Nah, I played Morrowind first. I was never a D&D fan, so the Dunmer / Drow thing wasn't an immediate with me. I knew a lot more about Smurfs then Drow at the time.



Low quality TV when I first played on XBox. Snow elves are something else all together depending on which scholar you're going to believe. .


Yes, well I'm sure you played Blood Moon - bet I played it first :P - and read that book about the snow prince in that barrow? What the post above was referring to is the general lack of thought that made a nonsense of stuff in Morrowind.
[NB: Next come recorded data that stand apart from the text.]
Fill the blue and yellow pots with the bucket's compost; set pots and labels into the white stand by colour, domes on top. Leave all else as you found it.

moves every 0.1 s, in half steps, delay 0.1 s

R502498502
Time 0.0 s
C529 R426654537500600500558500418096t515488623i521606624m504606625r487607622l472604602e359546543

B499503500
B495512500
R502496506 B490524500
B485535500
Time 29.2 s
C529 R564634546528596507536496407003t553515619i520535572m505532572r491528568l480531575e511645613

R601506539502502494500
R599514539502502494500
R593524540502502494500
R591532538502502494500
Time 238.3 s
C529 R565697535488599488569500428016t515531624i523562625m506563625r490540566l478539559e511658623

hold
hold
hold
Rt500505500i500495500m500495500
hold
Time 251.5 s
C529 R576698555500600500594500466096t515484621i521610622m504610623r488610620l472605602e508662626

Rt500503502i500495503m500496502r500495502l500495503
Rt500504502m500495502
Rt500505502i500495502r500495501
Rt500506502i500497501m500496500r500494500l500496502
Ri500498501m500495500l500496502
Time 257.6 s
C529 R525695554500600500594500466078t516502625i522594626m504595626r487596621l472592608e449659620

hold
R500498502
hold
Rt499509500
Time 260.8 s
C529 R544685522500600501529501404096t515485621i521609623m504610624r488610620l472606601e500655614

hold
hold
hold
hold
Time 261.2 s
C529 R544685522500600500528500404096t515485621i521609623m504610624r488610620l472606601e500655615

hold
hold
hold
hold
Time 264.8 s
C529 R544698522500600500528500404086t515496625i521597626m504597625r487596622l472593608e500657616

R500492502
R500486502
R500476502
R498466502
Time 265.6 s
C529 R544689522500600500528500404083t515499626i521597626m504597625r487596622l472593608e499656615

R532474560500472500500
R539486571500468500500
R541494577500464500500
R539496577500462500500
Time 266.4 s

A confused attempt on the part of an ill-educated dev/companyman who never played Morrowind but heard of snow elves and tried to change DUNmer into Snowmer makes as much sense as anything else I can think of to explain the DUNmer's weird colouring in Oblivion. Or maybe the dev was stoned and playing with colours and decided 'THAT' was pretty? You choose.

Gez and Durza
As for the wiki I suspect that they only scratched the surface of the Orcney 'drow' - the real story behind that is little nocturnal sea-birds called orcs that only come to land to breed in the underground caves beneath the main Island - the ancient Orkney men only hearing their cries and never seeing them took them to be evil spirits - that came to be called orcs. Nice theory that the Scandinavians may have renamed them to fit with beings of their own Mythos, but, umm, they didn't - want proof? Get ahold of a really old volume on Norse Myths and legends. NO DROW. What happened was that enterprising folk of the Isles wanted to drum up American tourist interest by linking them to AD&D :o

Well you are both correct Gez and Durza. Gygax said both things. Because he did lift the idea of the evil underground beings that never came to the surface from the Mythos of the Orkney isles, and then had trouble with the name because he also had Orcs in-game. Likely he had done his research and discovered the actual source of JRR's Orcs. But anyways, one night he was thinking of a word so he kept writing 'word' down, and then he thought about everything about his underground people being the opposite of good and that led to looking at things backwards, so in his drug-crazed state he wrote 'word' backwards and was mighty pleased by the result.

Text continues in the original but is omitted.